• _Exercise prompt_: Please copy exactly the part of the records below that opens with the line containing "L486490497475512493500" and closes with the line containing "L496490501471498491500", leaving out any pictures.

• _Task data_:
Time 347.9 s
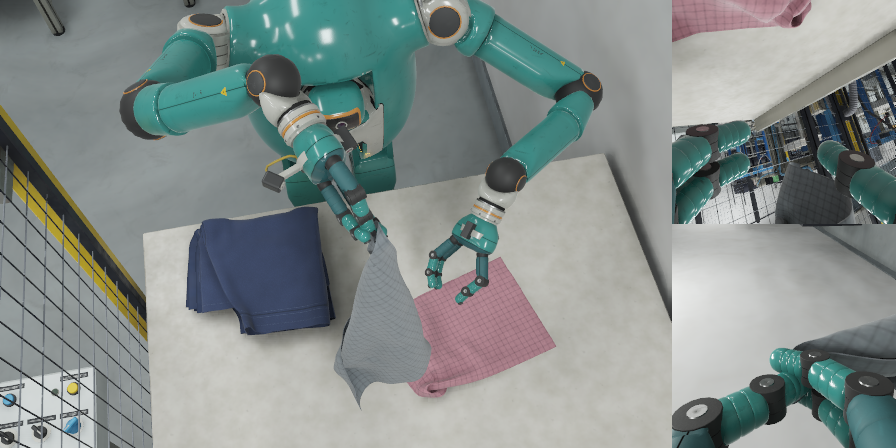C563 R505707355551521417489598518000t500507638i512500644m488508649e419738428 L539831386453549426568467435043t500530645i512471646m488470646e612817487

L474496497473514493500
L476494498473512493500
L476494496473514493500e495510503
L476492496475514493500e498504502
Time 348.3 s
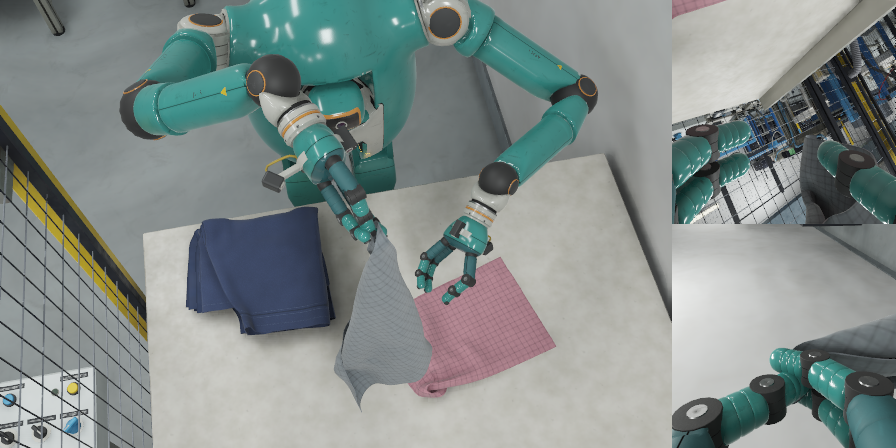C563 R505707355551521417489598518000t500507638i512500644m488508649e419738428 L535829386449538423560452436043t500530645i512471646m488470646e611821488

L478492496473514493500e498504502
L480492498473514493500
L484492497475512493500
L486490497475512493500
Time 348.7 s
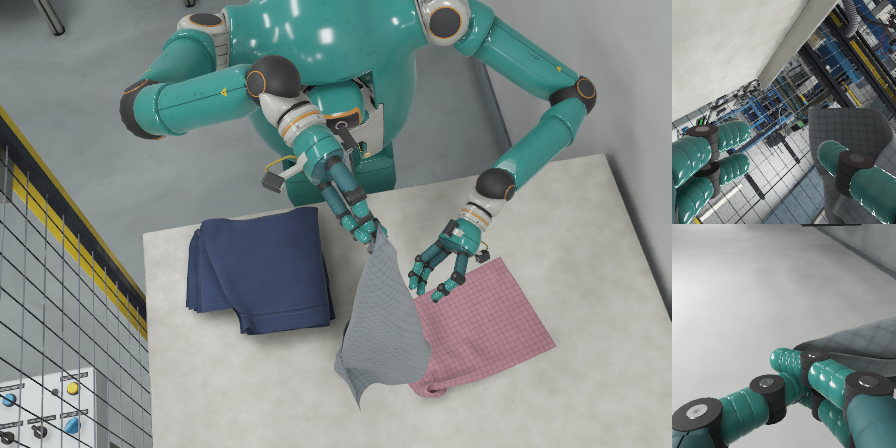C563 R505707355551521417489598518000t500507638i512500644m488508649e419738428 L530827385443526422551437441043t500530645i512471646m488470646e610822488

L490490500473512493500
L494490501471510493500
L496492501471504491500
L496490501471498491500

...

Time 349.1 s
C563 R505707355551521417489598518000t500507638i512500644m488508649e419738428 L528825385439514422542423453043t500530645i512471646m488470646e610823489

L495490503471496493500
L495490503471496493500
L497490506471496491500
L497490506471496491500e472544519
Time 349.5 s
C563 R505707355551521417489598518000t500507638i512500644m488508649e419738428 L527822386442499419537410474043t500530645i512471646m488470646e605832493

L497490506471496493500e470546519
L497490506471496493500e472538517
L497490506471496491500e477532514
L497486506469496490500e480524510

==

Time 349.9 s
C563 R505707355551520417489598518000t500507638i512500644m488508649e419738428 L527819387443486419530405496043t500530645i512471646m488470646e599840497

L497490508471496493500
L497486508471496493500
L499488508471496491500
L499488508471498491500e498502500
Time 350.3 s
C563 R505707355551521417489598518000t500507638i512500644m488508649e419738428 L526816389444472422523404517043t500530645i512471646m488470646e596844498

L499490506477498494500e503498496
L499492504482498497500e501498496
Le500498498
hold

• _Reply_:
L486490497475512493500
Time 348.7 s
C563 R505707355551521417489598518000t500507638i512500644m488508649e419738428 L530827385443526422551437441043t500530645i512471646m488470646e610822488

L490490500473512493500
L494490501471510493500
L496492501471504491500
L496490501471498491500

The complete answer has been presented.